In all, Cuomo in his proposed budget in January called for $2.4 billion in discretionary spending through 78 different funding pots. That amount is before whatever lawmakers are all but certain to add in their own discretionary funds during budget talks now underway. Assemblyman James Tedisco of Schenectady last week proposed a bill to put restraints on such discretionary spending, as well as controls such as requiring recipients of discretionary money to disclose campaign donations to lawmakers making requests.

But the Republican assemblyman’s idea has little life. Those who control Albany – Democrats in the Assembly, Republicans in the Senate and Cuomo – created SAM and stand to benefit politically by its current structure.

Silver went to one such discretionary fund that prosecutors say he used to reward an individual steering business to Silver’s law firm. Silver is looking at prison time if his appeals are unsuccessful.

Dormitory role

In all, officials say $1.16 billion has been appropriated to the SAM program since its inception in 2013, which includes a new flow of money totaling $385 million in the current fiscal year that ends March 31. A total of $141 million has been spent since 2013, meaning the remainder is still set aside for unknown, or undisclosed, programs in the future.

SAM is not divvied up in any specific formulas earmarked by Cuomo or the Legislature, officials said. Cuomo, the Senate and Assembly “nominate” projects – a process that critics say has been left intentionally vague.

Nominations for SAM spending are sent to the Dormitory Authority, an agency the governor controls. The Dormitory Authority reviews each funding request, officials say, to make certain it complies with the language in the SAM statute, including that they be limited to capital projects and involve certain uses, such as economic development, storm and safety matters, municipal-owned recreation facilities and roads.

Once the Dormitory Authority process is completed, there needs to be a final consensus of the governor and legislative leaders of both houses, officials said. There is no vote on the floor of either legislative chamber for a specific SAM funding recipient. Nor do specific funding requests go before the Public Authorities Control Board, another stopping point for many state projects.

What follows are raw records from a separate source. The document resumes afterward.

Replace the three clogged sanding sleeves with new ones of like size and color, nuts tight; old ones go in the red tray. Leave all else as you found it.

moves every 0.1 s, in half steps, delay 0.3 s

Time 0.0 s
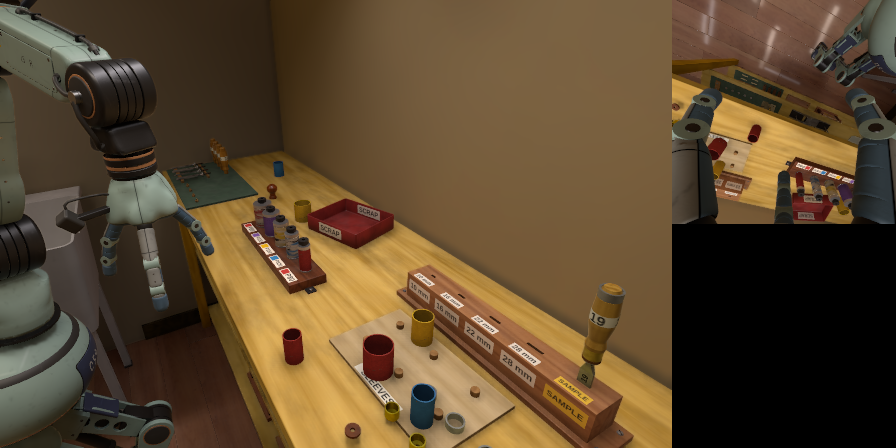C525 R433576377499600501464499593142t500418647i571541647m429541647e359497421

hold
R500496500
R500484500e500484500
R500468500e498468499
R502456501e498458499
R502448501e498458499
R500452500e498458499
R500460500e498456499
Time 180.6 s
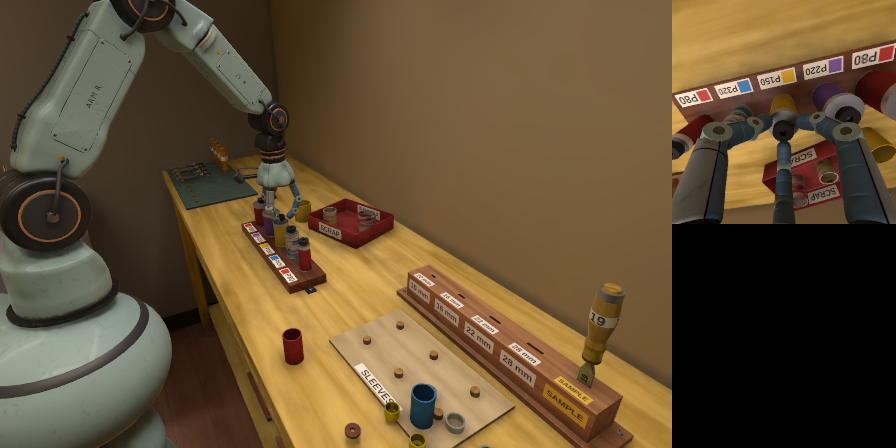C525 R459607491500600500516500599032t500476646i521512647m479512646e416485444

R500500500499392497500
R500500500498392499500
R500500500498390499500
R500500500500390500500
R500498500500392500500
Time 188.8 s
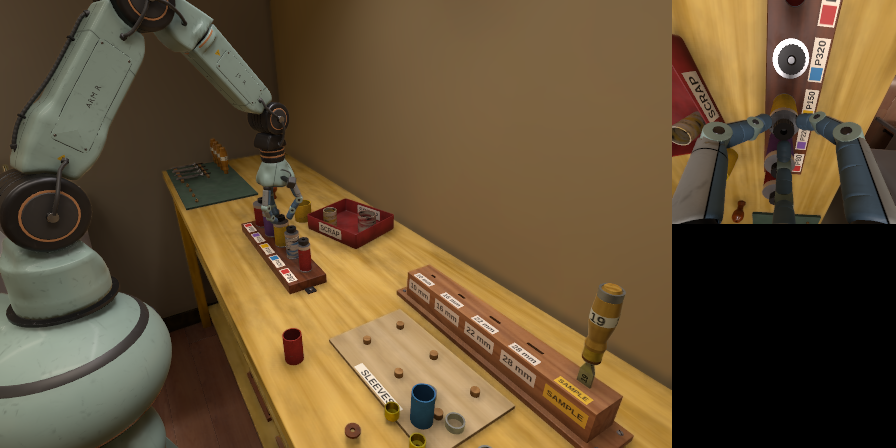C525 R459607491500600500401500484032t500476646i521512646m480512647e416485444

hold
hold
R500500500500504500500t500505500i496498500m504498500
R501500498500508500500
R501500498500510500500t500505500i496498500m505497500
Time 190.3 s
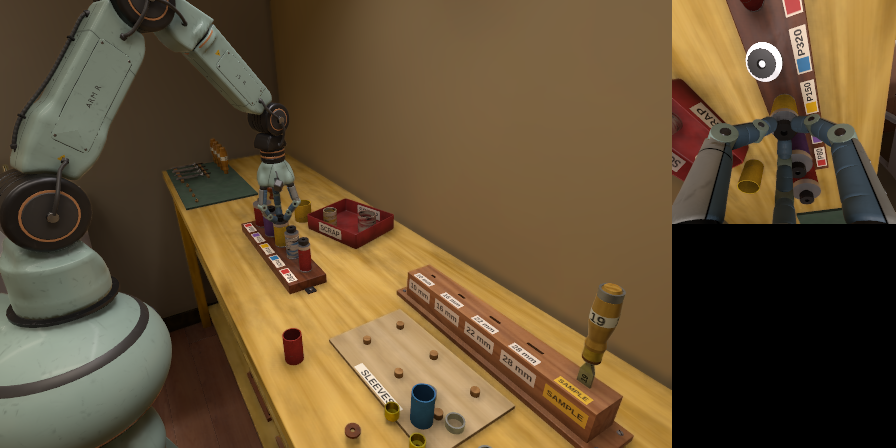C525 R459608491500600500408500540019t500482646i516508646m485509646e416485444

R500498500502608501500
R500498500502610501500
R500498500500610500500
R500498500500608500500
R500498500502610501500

In the SolarCity project case, all that happened in lightning speed for Albany, just a matter of days.

McMahon, the fiscal watchdog, said the definitions of eligibility for SAM program funding were intentionally made wide-open when created in 2013.

Based upon a review of SAM language changes made each year since 2013, Cuomo and lawmakers keep adding more eligible funding categories – from street sweepers to not-for-profit entities that invest in public parks.

McMahon called SAM an example of undisciplined state government. If there is to be such a fund, it should be earmarked for basic infrastructure programs, such as municipal water or sewer systems or road construction projects based on needs identified in advance by certain state agencies.

As for the flexibility argument by state officials of the need for SAM, McMahon called them “greatly exaggerated.’’ He noted Albany has the means to act in true emergencies, as it did following the 2001 terrorist attacks. “It’s an all-purpose slush fund that’s been steadily increasing for three years,’’ McMahon said of SAM.